In some embodiments, the image-based object detection process may comprise applying a downsampling operation to the image representation prior to identifying a plurality of blocks of text in the image. The downsampling may comprise reducing a spatial resolution of the image in one or preferably two dimensions. It may comprise combining (e.g. averaging) adjacent pixels into fewer larger pixels (e.g. each equivalent to 3x3 original pixels). -7 -

In some embodiments, the image-based object detection process may additionally or alternatively comprise applying a blurring filter to the image representation prior to identifying a plurality of blocks of text in the image. Blurring of the image may be achieved by applying a two dimensional convolution function to the image. In some embodiments, applying the blurring filter to the image comprises applying a Gaussian blur to the image. It may also comprise adding white noise to the image, which may help ensure that the down-weighted small-scale structure of the image is lost as a result of the noise applied. The properties of the Gaussian blur function may be selected to optimise the results of the object detection process. For example, the full width half maximum (FVVHM) of the Gaussian blur may be selected to correspond to 3 pixels in the image.

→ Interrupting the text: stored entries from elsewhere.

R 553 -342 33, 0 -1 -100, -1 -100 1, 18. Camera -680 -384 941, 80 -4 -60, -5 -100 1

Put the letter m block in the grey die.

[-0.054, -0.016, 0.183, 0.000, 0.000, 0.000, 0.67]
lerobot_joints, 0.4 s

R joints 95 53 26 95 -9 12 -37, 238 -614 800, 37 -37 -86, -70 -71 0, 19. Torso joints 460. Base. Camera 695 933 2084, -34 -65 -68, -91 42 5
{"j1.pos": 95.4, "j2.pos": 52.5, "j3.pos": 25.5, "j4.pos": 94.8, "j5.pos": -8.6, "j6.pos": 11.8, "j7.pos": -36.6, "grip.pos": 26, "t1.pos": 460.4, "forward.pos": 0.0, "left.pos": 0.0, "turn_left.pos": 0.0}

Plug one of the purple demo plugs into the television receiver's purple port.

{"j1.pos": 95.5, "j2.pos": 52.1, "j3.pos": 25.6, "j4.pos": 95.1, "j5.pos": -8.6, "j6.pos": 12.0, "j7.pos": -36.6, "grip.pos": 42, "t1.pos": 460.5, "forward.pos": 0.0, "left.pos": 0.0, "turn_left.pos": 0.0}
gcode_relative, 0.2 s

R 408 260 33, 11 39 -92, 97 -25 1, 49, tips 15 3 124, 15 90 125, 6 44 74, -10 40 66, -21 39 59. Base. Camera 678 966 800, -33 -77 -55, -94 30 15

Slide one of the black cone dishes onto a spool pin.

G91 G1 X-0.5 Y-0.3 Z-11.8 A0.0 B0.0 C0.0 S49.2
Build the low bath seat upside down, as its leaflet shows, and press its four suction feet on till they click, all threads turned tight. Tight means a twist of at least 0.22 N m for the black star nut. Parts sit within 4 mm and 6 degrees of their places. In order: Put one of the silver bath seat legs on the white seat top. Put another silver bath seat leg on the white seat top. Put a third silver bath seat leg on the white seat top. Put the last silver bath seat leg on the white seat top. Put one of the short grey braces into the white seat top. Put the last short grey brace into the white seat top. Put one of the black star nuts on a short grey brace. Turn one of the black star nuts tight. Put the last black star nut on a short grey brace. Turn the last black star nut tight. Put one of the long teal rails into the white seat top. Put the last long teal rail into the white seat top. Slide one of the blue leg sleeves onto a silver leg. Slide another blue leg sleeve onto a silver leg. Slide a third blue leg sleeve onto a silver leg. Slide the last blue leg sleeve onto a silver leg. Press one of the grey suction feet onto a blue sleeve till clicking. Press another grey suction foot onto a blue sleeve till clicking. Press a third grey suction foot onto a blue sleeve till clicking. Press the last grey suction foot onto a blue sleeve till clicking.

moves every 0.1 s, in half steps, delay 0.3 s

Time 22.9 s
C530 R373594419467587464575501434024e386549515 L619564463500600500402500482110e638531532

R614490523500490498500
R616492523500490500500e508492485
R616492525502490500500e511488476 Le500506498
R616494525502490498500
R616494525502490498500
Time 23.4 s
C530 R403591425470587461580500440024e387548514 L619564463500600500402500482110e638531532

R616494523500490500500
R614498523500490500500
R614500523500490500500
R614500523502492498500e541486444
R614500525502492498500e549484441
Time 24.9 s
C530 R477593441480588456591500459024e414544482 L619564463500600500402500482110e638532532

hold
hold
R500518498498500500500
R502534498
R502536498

The document may comprise one or more pages. It may be a portion of a larger document or file.

The document may be any type of document. However, in a preferred set of embodiments the data representative of the document is unstructured, but the document is of a type that can be labelled with a set of predetermined labels. In some preferred embodiments the document is a résumé or curriculum vitae (CV). Methods disclosed herein are particularly well suited for labelling blocks of text within such unstructured documents.

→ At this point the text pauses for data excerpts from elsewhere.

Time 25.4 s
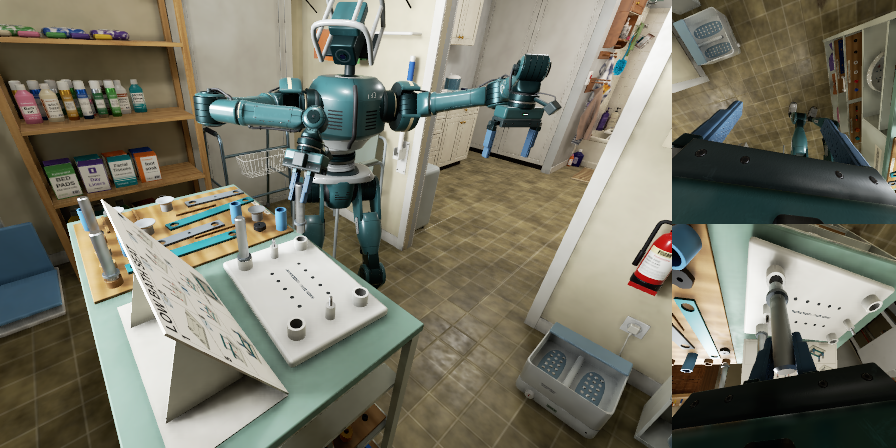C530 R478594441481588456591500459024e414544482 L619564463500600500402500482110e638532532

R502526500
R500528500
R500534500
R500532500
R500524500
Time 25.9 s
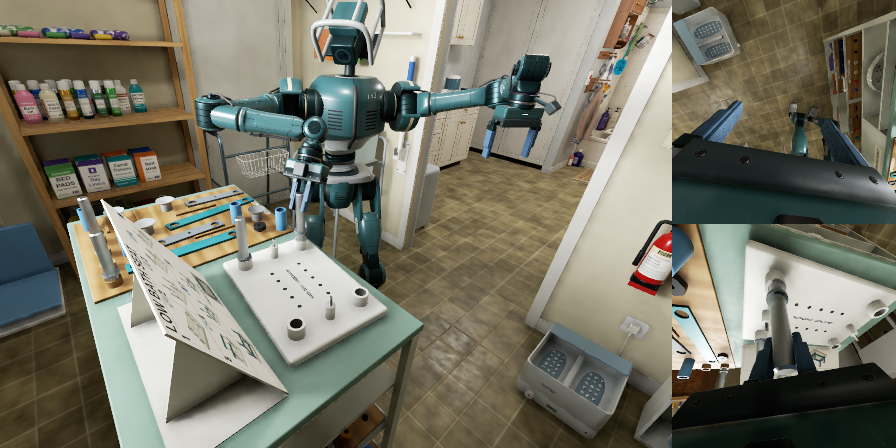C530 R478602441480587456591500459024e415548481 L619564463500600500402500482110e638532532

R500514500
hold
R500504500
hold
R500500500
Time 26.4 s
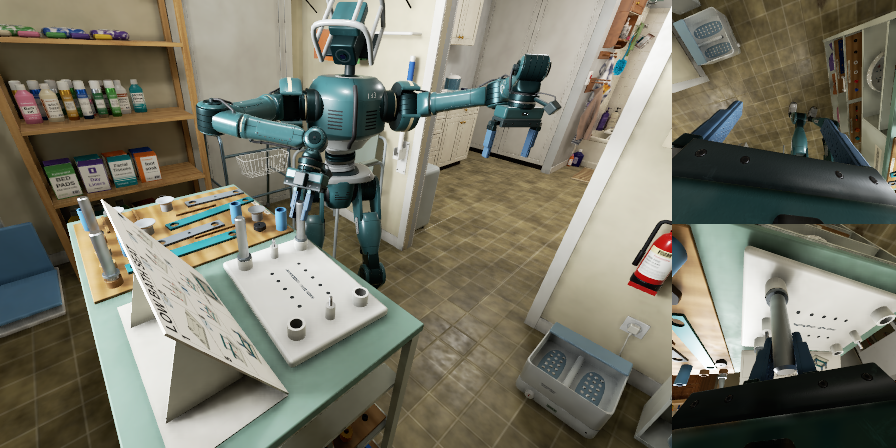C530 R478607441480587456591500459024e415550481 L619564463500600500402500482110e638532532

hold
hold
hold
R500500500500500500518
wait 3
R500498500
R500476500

Features of any aspect or embodiment described herein may, wherever appropriate, be applied to any other aspect or embodiment described herein. Where reference is made to different embodiments or sets of embodiments, it should be understood that these are not necessarily distinct but may overlap.

BRIEF DESCRIPTION OF THE DRAWINGS

Certain preferred embodiments of the invention will now be described, by way of example only, with reference to the accompanying drawings, in which: FIG. 1 is an image of a CV that may be processed using a method embodying the invention; FIG. 2 is a flow diagram illustrating steps of a method, embodying the invention, for extracting relevant content from the CV; -8 -FIG. 3 is an image of the CV after being downsampled according to a method embodying the invention; FIG. 4 is schematic diagram of data involved in a process of labelling a CV in accordance with a method embodying the invention; and FIG. 5 is a schematic diagram of a processing system embodying the invention.

DETAILED DESCRIPTION

Figure 1 shows an exemplary simplified curriculum vitae (CV) 100 of a job applicant that may be processed using the method of the present disclosure. In this example the text-based document 100 is a CV, however it will be appreciated that the methods described herein are also applicable to other types of text-based document, such as newspaper or scientific articles, administrative forms, novels, etc. The CV 100 comprises the name 101 of the person to whom the CV 100 relates, an image 102 of the applicant, and a number of blocks of text, here exemplified as four sections 103-109, each section comprising a respective section heading 103a, 105a, 107a, 109a and associated body text 103b, 105b, 107b, 109b. A first section heading 103a is part of a first section relating to the "personal details" of the applicant, such as their address, age, contact details, etc. These details are provided in the associated body text 103b. A second section heading 105a is part of a second section relating to a "career summary" of the applicant. Details of the applicant's career history, e.g. places of work and start and end dates, are provided in the associated body text 105b. A third section heading 107a is part of a section relating to "awards and achievements" of the applicant, and the associated body text 107b provides details on awards won by the applicant. A final fourth section heading 109a is part of a section relating to "personal skills" of the applicant, which are described in detail in the associated body text 109b.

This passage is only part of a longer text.